Besides, for a paid-up whole life policy, if you don’t pay the premiums, they are deducted from the benefits. It means that you will have a reduced cash value to use for other things like a car loan.
To secure the life insurance policy loan
This is a loan that can be secured from the insurance using the cash value as your collateral. The money may be used to pay for emergency expenses such as medical bills, school fees or even buying a car. The good thing about this type of loan is that you can keep it for a long period since there is no underwriting.
Also, no credit check is required before you are allowed to secure the loan. Delays in paying this type of a loan cannot make its way to your credit report. But if you die when the loan is still outstanding, its value will be recovered from the amount due to the beneficiaries.
Also, you can borrow against the policy cash value without being required to provide any other collateral. But you will be expected to pay the principal plus a small annual interest rate. In some cases, it may be necessary that you pay the interest out of pocket every year.
Also, you must keep an eye on the amount of the loan and the cash value of the policy. If you choose not to pay the interest, it will be included in your outstanding loan. So when the amount of your loan outgrows the cash value of your policy, the policy lapses. It means that with time, you may lose the coverage. When you lose the coverage, you will be required to pay an income tax on any unpaid loan.
Part withdrawal from the policy’s cash value
It is possible to withdraw a fraction of the covers cash value. When you do this, you receive some cash alright but it will reduce the death benefits. It is a good option to consider if your children have matured and are financially stable. In most cases, partial withdrawal may still leave something for your spouse. Here is how it works:
For universal and variable insurance policies, partial withdrawal is equated to being given a fraction of death benefits in advance. It reduces the future payout to the beneficiaries by the amount withdrawn. Also, you must ensure that you don’t withdraw any money above what you have paid as premiums. If this was to happen, you will be forced to pay an income tax.
For whole life insurance policies, partial withdrawal is discouraged. The reason is that it makes the insurer reduce the death benefits by an amount greater than what has been withdrawn.

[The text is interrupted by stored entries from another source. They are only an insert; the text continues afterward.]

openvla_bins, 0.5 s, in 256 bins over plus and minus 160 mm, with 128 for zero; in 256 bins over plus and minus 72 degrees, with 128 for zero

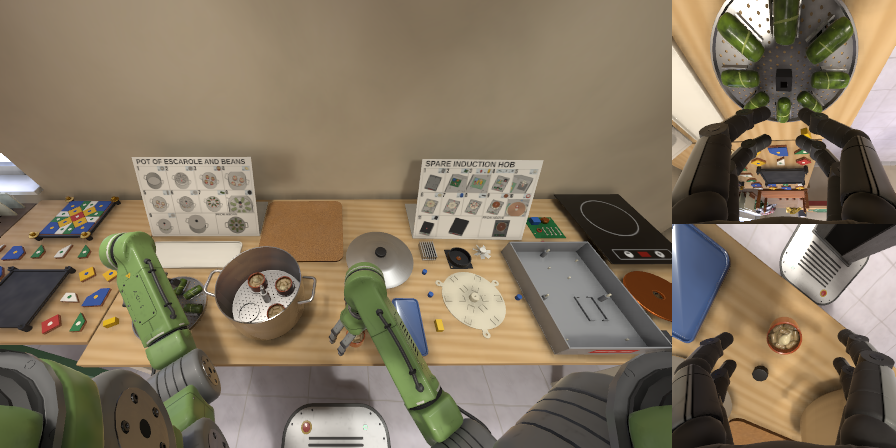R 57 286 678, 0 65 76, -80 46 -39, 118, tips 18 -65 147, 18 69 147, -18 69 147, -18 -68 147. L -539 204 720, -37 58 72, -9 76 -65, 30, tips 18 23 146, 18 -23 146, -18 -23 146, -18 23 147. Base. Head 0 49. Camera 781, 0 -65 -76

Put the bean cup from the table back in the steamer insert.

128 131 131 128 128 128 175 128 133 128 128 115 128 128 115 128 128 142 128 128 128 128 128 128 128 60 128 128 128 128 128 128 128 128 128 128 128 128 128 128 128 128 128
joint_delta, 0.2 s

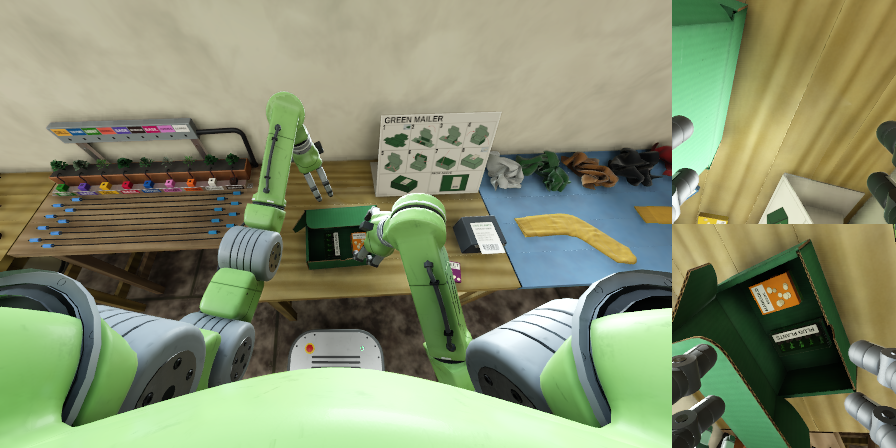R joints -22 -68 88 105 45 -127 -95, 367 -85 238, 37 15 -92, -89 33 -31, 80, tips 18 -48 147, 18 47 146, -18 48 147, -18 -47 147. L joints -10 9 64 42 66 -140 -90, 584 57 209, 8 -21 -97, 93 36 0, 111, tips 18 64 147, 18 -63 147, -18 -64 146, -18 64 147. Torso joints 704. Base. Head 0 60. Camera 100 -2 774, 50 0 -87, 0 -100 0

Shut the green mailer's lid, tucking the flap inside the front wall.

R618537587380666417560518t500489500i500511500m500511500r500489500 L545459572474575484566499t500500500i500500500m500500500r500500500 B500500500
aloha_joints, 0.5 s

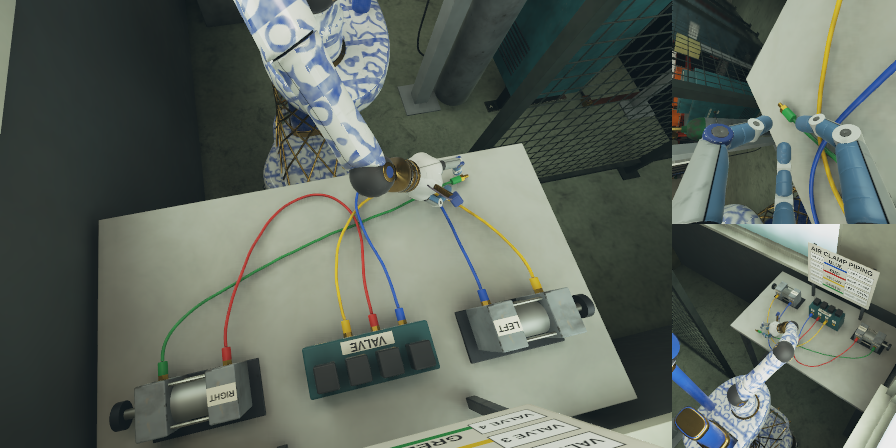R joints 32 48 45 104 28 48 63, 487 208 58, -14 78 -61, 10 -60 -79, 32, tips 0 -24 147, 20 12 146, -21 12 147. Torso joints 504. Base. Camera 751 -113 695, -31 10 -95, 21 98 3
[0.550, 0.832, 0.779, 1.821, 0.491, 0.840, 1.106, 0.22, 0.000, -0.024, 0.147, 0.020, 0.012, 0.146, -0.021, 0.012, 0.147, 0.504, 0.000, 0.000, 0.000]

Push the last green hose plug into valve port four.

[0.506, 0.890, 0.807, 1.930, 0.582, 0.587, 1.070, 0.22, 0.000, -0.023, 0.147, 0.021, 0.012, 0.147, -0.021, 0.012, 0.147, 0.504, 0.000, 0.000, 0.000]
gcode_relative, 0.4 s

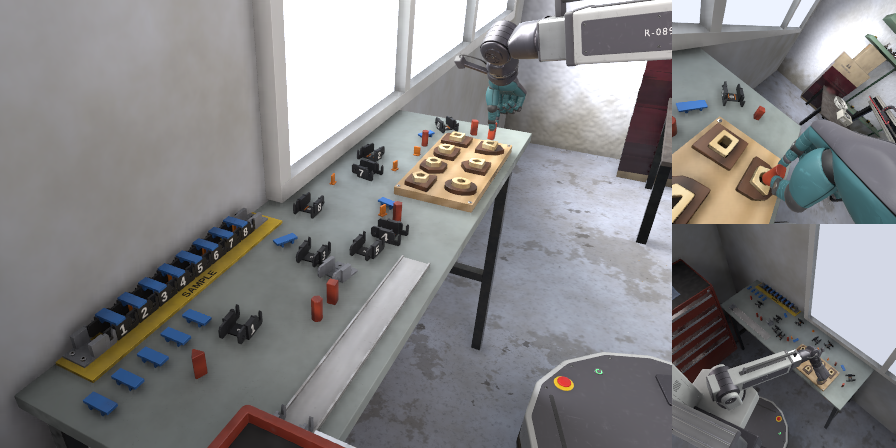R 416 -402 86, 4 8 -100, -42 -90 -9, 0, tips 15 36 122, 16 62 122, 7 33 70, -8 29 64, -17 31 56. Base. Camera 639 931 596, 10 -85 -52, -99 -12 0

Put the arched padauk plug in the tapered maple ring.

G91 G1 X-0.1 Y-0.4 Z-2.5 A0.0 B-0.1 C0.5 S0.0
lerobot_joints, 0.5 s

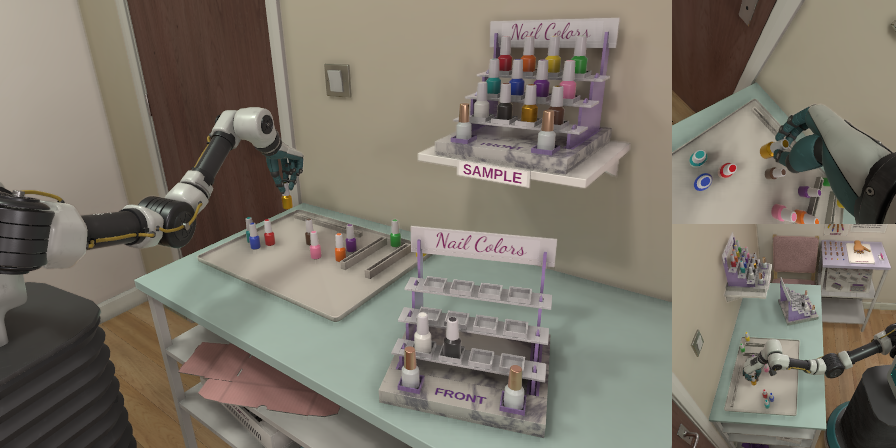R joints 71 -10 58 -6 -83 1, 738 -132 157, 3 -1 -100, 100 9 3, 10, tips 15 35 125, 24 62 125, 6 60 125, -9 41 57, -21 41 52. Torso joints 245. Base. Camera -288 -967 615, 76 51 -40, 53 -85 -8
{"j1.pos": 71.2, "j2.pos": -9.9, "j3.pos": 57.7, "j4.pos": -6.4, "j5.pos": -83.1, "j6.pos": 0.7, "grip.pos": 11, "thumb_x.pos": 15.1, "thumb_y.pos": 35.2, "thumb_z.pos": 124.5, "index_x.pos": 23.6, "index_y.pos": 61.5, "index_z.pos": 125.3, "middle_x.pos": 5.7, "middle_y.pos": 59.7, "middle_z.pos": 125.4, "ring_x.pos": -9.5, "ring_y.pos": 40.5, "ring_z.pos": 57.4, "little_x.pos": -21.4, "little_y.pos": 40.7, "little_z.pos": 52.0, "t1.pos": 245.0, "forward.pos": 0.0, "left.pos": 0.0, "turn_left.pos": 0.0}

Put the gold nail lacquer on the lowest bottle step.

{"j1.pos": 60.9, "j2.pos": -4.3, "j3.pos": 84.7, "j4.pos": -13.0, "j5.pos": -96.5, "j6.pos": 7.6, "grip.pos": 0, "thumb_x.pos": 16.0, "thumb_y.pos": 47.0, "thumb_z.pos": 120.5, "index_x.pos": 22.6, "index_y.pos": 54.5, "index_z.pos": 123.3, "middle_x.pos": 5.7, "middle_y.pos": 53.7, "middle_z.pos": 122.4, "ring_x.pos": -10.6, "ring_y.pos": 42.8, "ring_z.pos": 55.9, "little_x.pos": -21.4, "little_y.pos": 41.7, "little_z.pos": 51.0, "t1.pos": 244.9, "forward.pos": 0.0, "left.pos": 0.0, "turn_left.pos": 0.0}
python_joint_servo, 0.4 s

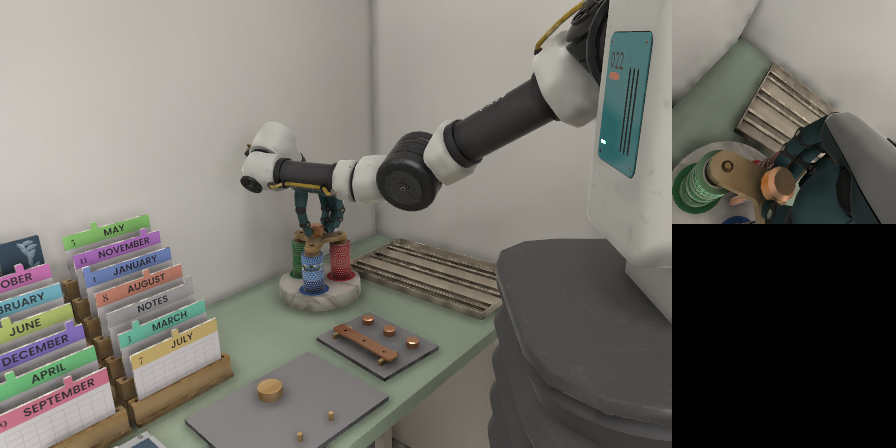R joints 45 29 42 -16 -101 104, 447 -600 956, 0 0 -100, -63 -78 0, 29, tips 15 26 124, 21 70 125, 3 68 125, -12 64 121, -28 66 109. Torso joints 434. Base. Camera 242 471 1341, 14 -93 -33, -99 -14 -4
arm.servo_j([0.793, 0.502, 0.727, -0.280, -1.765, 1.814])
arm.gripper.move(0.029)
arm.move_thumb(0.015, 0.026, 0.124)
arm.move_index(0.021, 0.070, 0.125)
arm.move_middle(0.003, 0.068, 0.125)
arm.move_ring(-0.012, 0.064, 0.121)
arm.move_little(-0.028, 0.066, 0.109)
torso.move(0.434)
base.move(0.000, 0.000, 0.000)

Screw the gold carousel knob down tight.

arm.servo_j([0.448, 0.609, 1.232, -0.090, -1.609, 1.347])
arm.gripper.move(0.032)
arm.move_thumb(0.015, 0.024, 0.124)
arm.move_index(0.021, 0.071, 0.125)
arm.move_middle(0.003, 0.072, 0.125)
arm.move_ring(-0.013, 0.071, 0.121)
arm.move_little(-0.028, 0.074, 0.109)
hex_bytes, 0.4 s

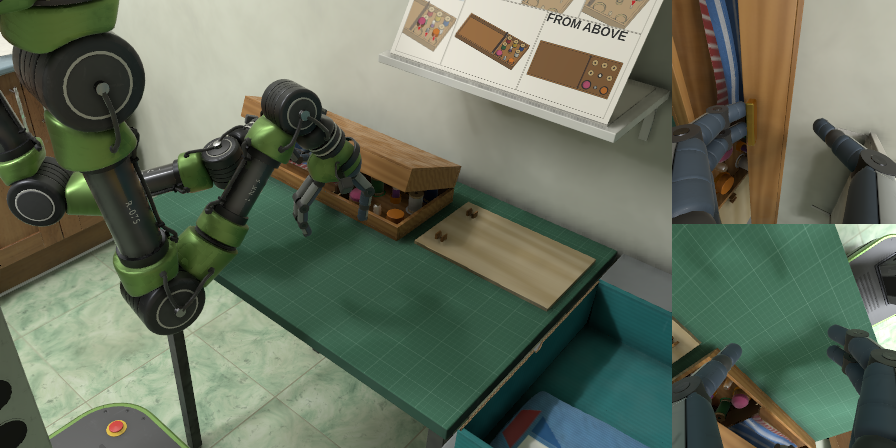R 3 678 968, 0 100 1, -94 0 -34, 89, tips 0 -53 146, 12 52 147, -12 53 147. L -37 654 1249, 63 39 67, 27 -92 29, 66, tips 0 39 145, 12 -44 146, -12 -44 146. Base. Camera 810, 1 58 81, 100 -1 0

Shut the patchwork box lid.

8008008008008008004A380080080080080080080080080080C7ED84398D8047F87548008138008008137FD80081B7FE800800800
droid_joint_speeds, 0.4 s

Use the cash value to increase the death benefits
If the cash value is sizeable but you don’t want to utilize it, you may choose to use it to increase the benefits you will leave to people you have listed as beneficiaries. Unfortunately, this option is not always available. Thus, it may be necessary that you check with the insurer. It is one of the methods you can use to ensure that your family does not lose the cash value you have built over the years.
Even though you can use the policy’s cash value in many ways, you must speak to your insurance company. It helps you to understand the rules and will help you benefit the most from the policy.
Withdrawing the cash value
If you find it hard to continue paying premiums for permanent life insurance, you may need to surrender the policy. You will be allowed to receive your cash value as a lump sum. Unfortunately, it comes with the following caveats.
- The insurers charge a huge surrender fee. The fees are deducted from the cash value reimbursed.
- Many firms set the period the policy must be in force before you are allowed to draw the cash.
- You will be taxed on the saving if the amount of the cash value you want to withdraw exceeds the premiums paid.
- If you opt to take the life insurance cash the financial security you set out for your family is lost.
Taking a policy with a cash value confers a lot of benefits to the holder. The money can be used to pay for premiums or as a security for loans. Also, it can be withdrawn as cash when surrendering the policy. Lastly, the cash value can be used to increase the death benefits you leave behind to the beneficiaries.